Oh, and I’m back in the U.S; no bitternes what-so-ever (but seriously, any author, like this dude, Senator Jim Webb, caught using the phrase, be on high-alert.  Stone Street Advisors has the following, the implements, and most importantly, the desire to expose you as the hack you are.

Also you pandering fucking hack (Webb), while I appreciate the situation in which you find yourself (having to pander, or under the perception to do so), that article is so wraught with fucking bullshit were you my representative I would actually run against you, I shit you not, and I would, if nothing else, make you sound as economically fucking retarded as Barney Frank and Maxine Waters illicit love-child so help me god.

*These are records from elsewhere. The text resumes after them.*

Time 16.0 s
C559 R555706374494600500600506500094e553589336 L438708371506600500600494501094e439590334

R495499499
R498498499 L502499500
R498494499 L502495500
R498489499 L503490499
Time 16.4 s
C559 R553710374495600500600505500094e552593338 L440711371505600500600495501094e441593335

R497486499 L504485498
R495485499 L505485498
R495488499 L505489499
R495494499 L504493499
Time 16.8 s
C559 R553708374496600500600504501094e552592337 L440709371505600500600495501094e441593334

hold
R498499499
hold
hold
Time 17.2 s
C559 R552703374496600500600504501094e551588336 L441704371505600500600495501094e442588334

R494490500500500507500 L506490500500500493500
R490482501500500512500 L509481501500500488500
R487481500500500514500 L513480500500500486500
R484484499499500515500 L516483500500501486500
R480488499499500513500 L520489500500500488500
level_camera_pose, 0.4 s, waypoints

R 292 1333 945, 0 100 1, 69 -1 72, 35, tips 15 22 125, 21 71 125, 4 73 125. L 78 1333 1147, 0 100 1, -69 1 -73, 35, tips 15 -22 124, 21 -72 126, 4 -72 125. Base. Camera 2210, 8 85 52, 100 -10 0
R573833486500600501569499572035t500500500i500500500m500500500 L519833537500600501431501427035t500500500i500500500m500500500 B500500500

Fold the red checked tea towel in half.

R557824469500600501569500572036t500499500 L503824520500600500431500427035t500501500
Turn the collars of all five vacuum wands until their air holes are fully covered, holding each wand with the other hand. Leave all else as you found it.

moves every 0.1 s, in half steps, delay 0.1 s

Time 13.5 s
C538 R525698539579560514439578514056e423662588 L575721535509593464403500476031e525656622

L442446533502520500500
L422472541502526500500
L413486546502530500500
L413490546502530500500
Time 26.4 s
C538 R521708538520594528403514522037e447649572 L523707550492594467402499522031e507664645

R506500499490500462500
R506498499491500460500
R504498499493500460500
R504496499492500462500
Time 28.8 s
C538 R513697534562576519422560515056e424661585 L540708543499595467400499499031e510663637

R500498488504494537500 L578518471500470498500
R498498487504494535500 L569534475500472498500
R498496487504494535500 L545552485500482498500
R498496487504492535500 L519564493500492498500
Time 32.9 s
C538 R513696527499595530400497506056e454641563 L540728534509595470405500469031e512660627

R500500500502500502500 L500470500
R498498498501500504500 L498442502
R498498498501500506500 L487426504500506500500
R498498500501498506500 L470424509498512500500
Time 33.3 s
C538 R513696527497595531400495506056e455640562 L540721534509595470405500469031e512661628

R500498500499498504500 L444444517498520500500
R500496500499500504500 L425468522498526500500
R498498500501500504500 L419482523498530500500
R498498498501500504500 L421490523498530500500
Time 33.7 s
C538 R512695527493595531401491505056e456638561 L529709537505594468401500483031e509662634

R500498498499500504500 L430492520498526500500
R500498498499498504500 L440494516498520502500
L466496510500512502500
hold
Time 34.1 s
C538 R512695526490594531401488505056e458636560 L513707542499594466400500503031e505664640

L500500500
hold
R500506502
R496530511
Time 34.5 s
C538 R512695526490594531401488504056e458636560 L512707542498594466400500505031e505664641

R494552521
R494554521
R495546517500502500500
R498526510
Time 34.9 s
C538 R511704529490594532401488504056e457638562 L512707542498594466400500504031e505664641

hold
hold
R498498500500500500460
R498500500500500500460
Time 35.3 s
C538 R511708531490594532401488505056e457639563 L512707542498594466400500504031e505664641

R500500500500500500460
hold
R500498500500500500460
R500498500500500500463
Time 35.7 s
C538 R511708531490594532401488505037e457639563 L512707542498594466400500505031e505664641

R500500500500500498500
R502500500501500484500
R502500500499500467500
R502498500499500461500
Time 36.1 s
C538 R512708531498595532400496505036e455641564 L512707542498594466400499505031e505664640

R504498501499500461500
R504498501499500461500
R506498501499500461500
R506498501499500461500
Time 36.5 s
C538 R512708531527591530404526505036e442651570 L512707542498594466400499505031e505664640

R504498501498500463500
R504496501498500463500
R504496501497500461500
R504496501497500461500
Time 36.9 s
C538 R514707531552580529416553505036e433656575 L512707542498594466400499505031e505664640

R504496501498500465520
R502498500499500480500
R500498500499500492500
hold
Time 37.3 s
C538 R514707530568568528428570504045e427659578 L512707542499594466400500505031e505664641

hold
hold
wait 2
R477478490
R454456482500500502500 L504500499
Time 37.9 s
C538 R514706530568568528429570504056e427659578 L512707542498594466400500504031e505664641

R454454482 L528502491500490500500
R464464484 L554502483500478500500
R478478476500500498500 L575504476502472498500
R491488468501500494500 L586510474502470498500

Cut the bullshit.  Seriously.  We, on Wall Street, exist to play this game better than you, better than anyone else.  That is our fucking job.  You want to chastise us for it?  Bring it.  You are a public “servant;” we serve our clients and shareholders.  If they have a problem with how we run our business, they take it up with us.  Oh, and remember, only 40% +/- of U.S citizens pay a dime in Federal taxes.  Oh, and those that did got paid well, for their “investment.”  Slow.your.roll.